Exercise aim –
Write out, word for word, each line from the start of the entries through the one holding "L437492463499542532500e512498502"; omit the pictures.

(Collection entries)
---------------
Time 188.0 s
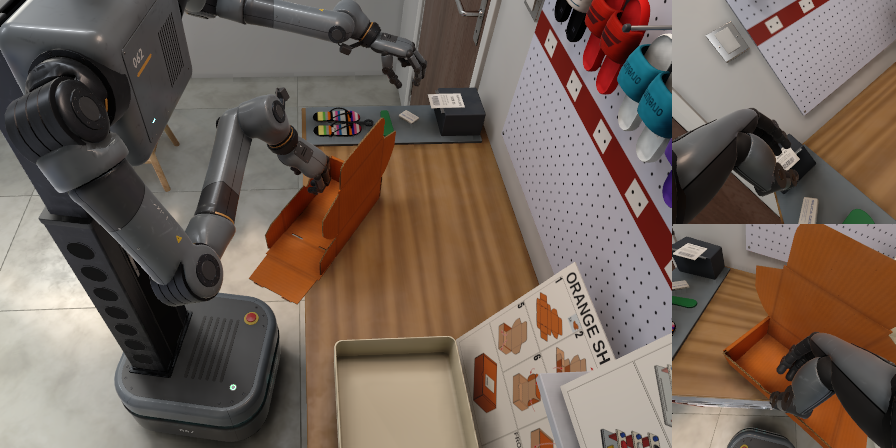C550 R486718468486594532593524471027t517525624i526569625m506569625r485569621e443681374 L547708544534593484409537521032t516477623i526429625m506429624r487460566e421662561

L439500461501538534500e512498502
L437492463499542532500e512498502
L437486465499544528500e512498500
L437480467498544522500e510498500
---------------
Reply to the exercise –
Time 188.0 s
C550 R486718468486594532593524471027t517525624i526569625m506569625r485569621e443681374 L547708544534593484409537521032t516477623i526429625m506429624r487460566e421662561

L439500461501538534500e512498502
L437492463499542532500e512498502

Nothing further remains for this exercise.